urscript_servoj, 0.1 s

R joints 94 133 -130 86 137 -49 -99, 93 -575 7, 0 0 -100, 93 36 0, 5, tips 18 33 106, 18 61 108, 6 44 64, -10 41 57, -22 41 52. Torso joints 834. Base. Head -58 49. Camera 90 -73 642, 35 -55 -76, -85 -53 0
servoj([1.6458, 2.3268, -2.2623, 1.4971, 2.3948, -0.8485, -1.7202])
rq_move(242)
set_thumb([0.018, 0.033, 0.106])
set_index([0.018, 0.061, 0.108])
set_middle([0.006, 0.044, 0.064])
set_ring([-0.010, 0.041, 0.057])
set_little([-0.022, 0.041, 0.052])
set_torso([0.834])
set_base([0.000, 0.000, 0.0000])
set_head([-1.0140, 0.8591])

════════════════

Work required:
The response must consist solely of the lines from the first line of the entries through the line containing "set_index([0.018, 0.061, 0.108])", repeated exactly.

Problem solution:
urscript_servoj, 0.1 s

R joints 94 133 -130 86 137 -49 -99, 93 -575 7, 0 0 -100, 93 36 0, 5, tips 18 33 106, 18 61 108, 6 44 64, -10 41 57, -22 41 52. Torso joints 834. Base. Head -58 49. Camera 90 -73 642, 35 -55 -76, -85 -53 0
servoj([1.6458, 2.3268, -2.2623, 1.4971, 2.3948, -0.8485, -1.7202])
rq_move(242)
set_thumb([0.018, 0.033, 0.106])
set_index([0.018, 0.061, 0.108])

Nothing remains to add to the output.